For the most part, police officers and detectives are not devious people looking to punish the innocent. Yet it is important to respect the power of the eyewitness identification. When a witness identifies a suspect in a photo lineup, they are usually then called into court to make an in-court identification in front of the jury. With the exception of the surprise in-court confession popularized by Law and Order (and about as unrealistic as the show itself), hearing a person describe a crime they witnessed and then point to the defendant in front of a jury is extremely powerful. Additionally, once that association has been made in the witness’s head, it can often be hard to break. The most famous case may be that of Jennifer Thompson and Ronald Cotton. Thompson was a victim of a vicious rape in which she got, what she believed, was a clear look at her attacker. Thompson identified Cotton as her rapist in a photo lineup, live lineup, and in-court in front of a jury. All the while, Cotton maintained his innocence while he was sentenced to life in prison. Cotton got the trial reopened when he heard another inmate bragging about “Cotton doing some of his time.”[9] Cotton was able to bring in the other inmate and present his case for a second time. Thompson identified Cotton as her rapist and he was once again sentenced to life in prison. It took eleven years for Ronald Cotton to be exonerated by DNA evidence. Cotton’s only resemblance to the actual rapist was that they were both black men.[10] It is important that practitioners and academia alike keep studying, observing, and writing about eyewitness procedures to avoid situations like this. Prince George’s County is taking the proper steps to ensure that innocent men stay out of prison.
Calen Weiss
Articles Editor, Criminal Law Practitioner
Image by Dickelbers (Own work), via Wikimedia Commons.
[1] 409 U.S. 188 (1972).
[2] 432 U.S. 98 (1977).
[3] See generally Stovall v. Denno, 388 U.S. 293 (finding that reliability is the linchpin in determining the admissibility of eyewitness identification).
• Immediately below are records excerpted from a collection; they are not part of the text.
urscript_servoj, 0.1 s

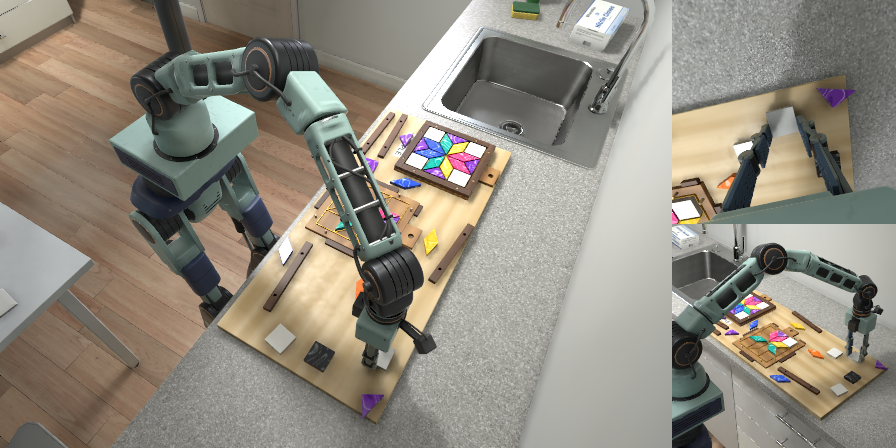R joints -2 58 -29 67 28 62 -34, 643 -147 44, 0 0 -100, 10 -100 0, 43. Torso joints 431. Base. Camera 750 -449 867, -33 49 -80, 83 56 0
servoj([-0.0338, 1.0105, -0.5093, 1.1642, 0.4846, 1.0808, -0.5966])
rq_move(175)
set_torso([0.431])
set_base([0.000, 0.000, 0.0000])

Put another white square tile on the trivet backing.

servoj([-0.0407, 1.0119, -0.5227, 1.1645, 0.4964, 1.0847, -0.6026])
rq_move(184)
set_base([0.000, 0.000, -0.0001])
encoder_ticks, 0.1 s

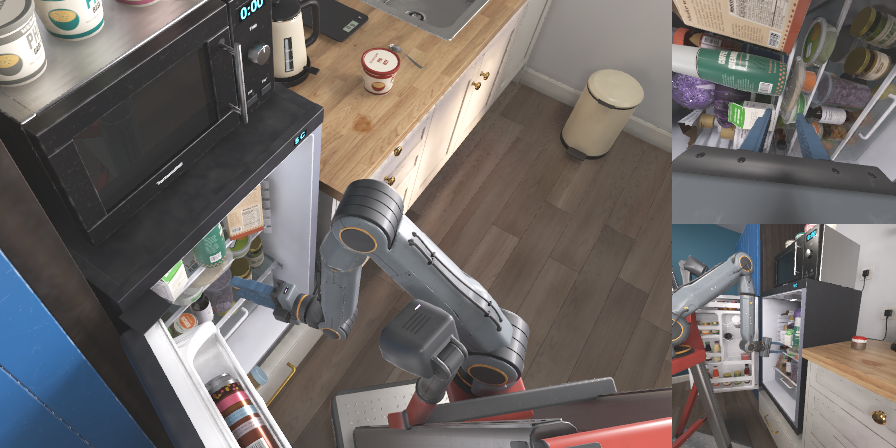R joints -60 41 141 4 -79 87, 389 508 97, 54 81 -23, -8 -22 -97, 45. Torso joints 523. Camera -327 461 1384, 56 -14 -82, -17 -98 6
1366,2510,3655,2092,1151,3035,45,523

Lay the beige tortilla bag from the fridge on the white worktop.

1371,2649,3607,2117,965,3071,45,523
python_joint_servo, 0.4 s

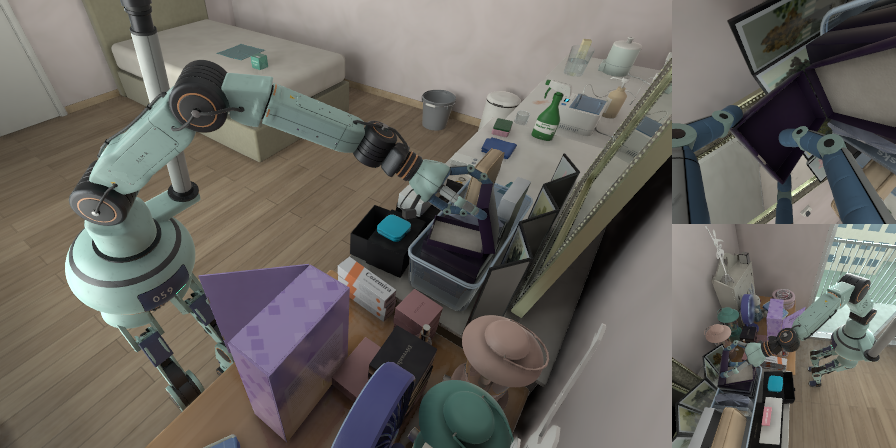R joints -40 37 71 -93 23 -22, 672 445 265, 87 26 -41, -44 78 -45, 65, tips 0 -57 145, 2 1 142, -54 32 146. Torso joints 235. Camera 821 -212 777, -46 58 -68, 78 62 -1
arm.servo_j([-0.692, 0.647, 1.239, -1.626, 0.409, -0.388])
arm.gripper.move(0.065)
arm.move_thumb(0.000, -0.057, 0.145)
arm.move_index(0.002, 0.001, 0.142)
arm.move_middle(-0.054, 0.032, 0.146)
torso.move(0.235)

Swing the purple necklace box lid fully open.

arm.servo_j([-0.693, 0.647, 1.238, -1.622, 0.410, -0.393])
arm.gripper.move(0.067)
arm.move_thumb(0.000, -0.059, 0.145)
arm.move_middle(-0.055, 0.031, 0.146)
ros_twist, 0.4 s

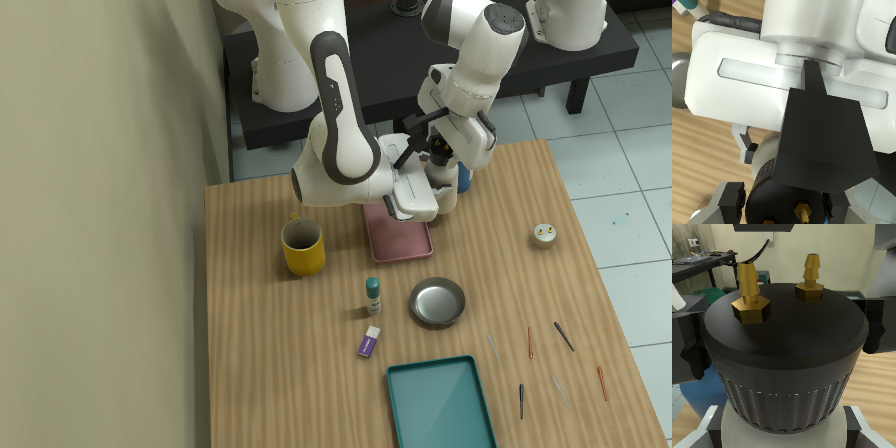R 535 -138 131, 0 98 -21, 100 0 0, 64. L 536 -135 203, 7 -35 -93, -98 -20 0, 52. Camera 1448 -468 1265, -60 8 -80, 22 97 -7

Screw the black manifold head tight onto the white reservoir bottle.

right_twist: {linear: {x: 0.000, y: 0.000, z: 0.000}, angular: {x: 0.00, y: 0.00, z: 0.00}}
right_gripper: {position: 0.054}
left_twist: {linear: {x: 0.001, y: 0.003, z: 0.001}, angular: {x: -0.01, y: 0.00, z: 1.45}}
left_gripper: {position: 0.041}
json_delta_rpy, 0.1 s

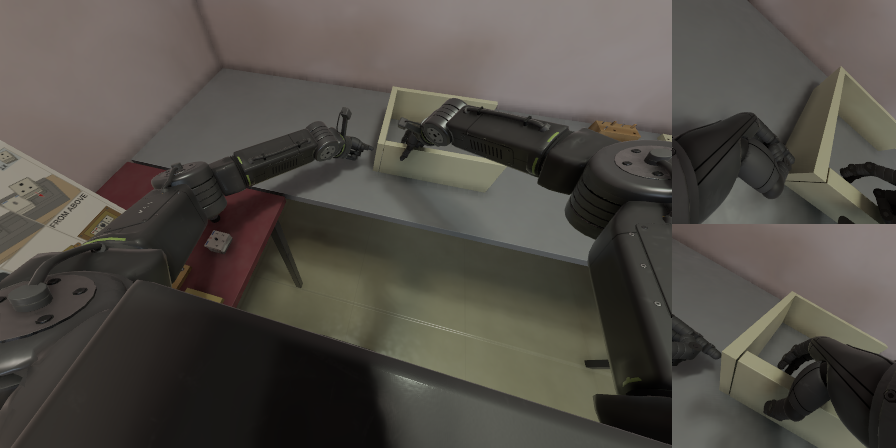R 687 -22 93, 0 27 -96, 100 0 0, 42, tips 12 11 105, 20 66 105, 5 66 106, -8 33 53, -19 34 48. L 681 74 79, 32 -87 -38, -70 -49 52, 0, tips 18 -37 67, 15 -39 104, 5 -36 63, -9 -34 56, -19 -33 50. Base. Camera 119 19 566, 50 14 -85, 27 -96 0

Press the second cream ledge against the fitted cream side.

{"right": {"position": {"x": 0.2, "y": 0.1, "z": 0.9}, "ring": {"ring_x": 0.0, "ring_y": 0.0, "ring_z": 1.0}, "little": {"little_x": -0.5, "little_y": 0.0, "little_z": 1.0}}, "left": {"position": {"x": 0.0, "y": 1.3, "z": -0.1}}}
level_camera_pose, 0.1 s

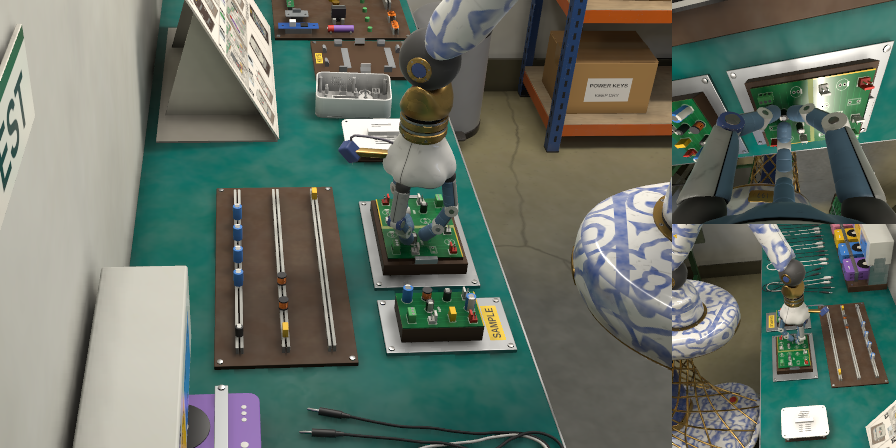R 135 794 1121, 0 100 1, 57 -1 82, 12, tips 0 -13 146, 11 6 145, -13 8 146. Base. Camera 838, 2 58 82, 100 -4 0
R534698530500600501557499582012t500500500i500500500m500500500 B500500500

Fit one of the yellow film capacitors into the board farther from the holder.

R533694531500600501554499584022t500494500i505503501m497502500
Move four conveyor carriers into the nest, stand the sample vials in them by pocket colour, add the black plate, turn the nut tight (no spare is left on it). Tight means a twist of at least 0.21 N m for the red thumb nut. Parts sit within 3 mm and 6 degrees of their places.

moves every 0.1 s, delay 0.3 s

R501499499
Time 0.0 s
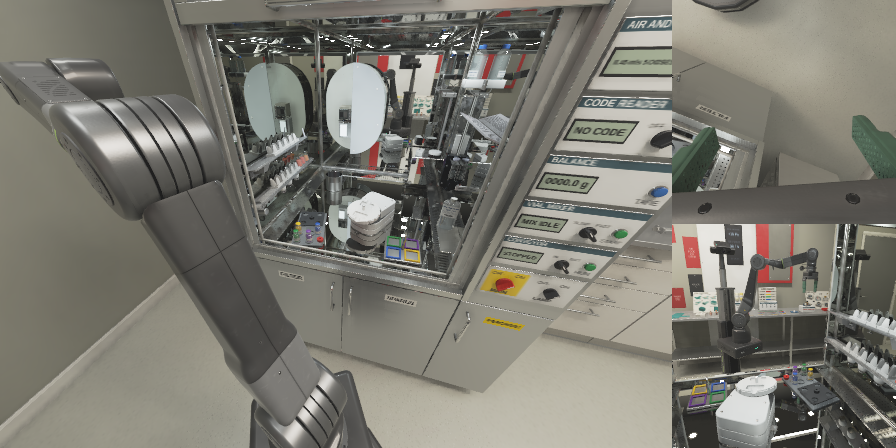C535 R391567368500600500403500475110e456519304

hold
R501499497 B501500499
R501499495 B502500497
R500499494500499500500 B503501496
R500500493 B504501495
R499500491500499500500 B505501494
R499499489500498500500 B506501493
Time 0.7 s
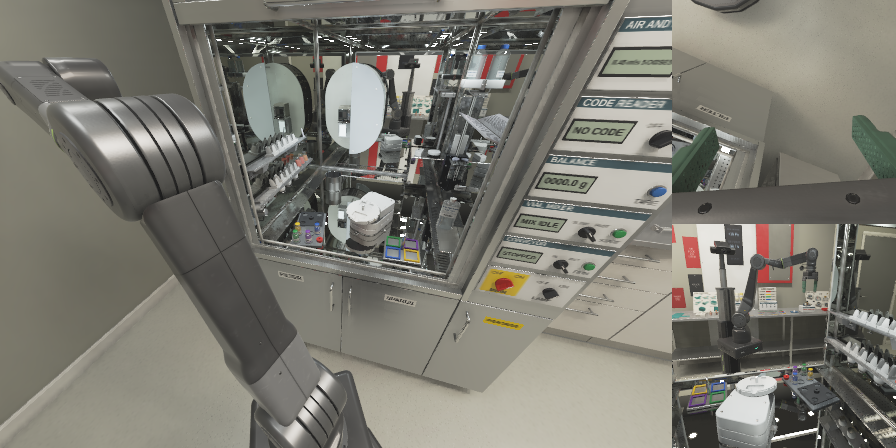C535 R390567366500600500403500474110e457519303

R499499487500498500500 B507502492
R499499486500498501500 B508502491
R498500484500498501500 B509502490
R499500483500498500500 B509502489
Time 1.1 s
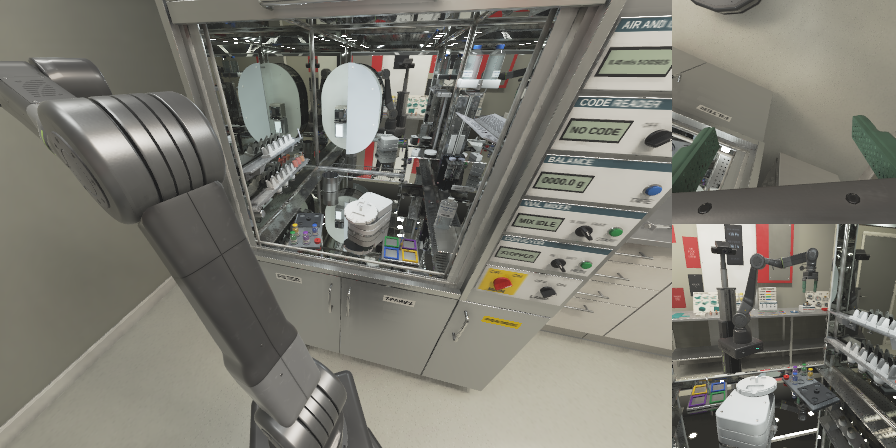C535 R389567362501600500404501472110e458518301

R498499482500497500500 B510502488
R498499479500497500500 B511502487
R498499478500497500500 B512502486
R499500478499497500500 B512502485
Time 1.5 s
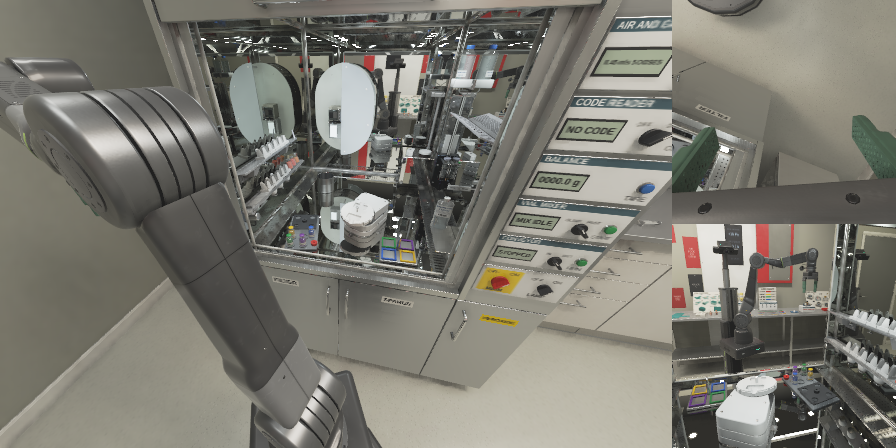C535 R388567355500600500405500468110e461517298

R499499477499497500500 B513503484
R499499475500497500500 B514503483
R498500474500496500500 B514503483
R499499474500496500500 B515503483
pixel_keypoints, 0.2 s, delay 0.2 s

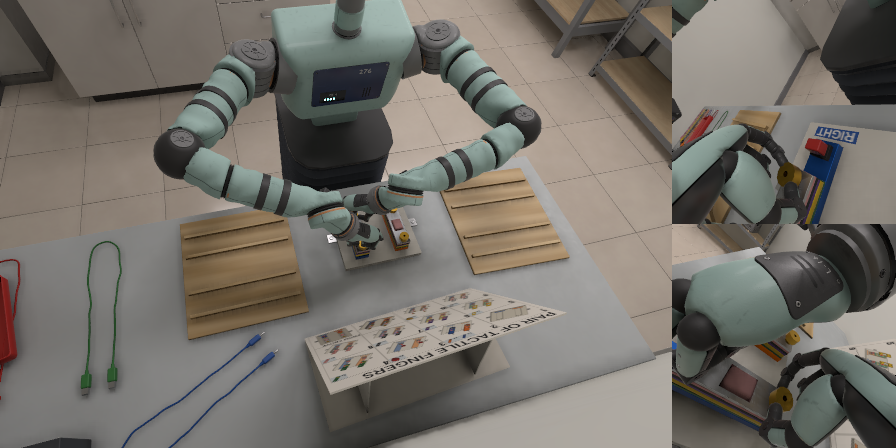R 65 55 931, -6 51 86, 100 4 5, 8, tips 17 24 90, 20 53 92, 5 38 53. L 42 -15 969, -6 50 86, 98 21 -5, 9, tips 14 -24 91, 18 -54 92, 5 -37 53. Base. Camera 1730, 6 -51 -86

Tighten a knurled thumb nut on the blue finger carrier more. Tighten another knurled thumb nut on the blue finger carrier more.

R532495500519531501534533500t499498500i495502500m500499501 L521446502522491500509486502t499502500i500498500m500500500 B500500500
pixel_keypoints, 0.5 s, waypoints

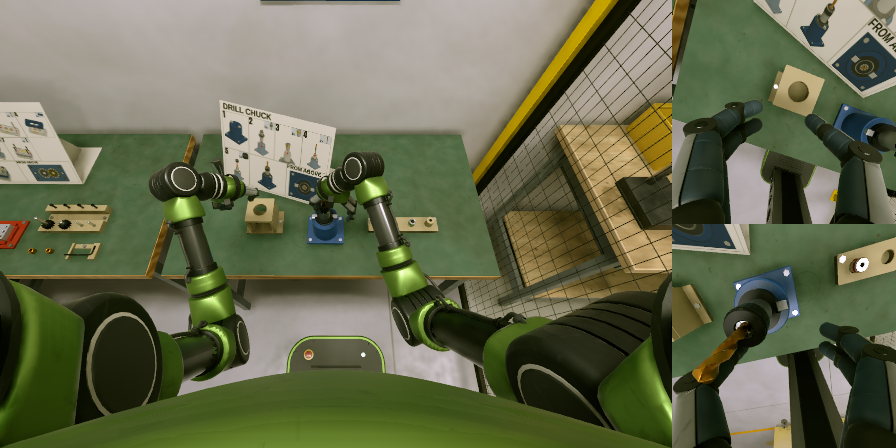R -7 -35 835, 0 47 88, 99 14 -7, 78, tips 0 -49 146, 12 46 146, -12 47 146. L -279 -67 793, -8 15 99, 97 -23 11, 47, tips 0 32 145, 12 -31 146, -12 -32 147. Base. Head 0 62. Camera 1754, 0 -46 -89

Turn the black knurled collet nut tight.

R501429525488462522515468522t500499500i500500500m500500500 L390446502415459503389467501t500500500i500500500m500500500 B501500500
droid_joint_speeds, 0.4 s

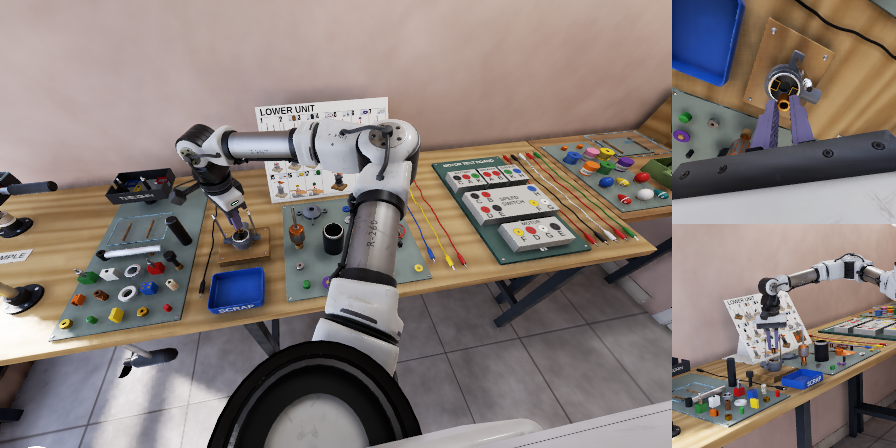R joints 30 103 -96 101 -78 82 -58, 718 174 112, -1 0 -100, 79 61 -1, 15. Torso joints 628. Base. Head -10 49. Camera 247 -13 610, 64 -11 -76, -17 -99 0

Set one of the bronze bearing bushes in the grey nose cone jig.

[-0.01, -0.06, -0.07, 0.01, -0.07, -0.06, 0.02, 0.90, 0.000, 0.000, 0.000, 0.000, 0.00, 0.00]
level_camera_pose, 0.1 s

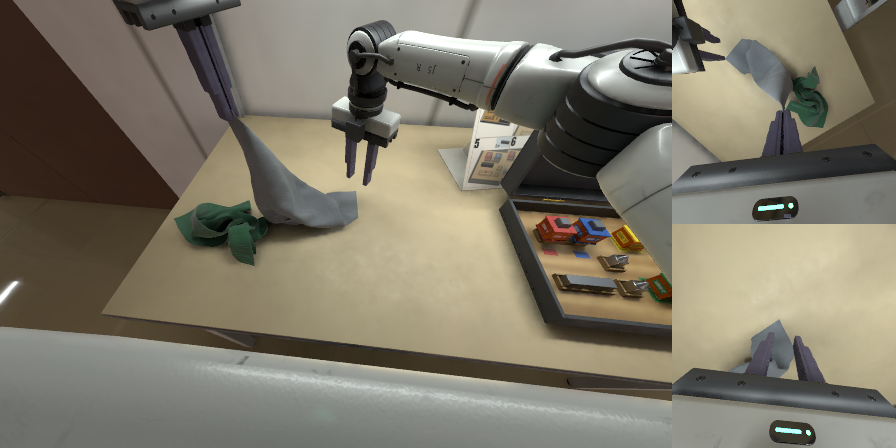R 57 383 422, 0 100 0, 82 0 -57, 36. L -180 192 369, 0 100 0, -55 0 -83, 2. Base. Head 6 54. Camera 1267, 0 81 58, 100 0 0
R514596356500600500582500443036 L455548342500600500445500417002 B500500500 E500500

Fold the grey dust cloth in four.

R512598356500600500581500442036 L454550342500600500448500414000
[4] Biggers, 409 U.S. at 199-201.
[5] Brathwaite, 432 U.S. at 114.
[6] U.S. v. Ash, 431 U.S. 300, 321 (1973).
[7] Id.
[8] Jules Epstein, Irreparable Misidentifications and Reliability: Reassessing the Threshold for Admissibility of Eyewitness Identification, 58 Vill. L. Rev. 69, 97 n.180 (2013) (citing Nancy K. Steblay et. al., Seventy-Two Tests of the Sequential Lineup Superiority Effect: A Meta-Analysis and Policy Discussion, 17 Psychol. pub. Pol’y & L. 99, 100 (2011)).
[9] Helen O’Neil, The Perfect Witness, Washington Post, Mar. 4, 2001, at F1.
[10] Jennifer Thompson and Ronald Cotton have since become great friends and advocates against the death penalty and unreliable eyewitness testimony. It was only through Thompson’s inspiring courage and Cotton’s unbelievable sense of forgiveness that they have been able to turn a terrible situation into a noble cause. They are two of the three authors of the New York Times’ Bestseller Picking Cotton.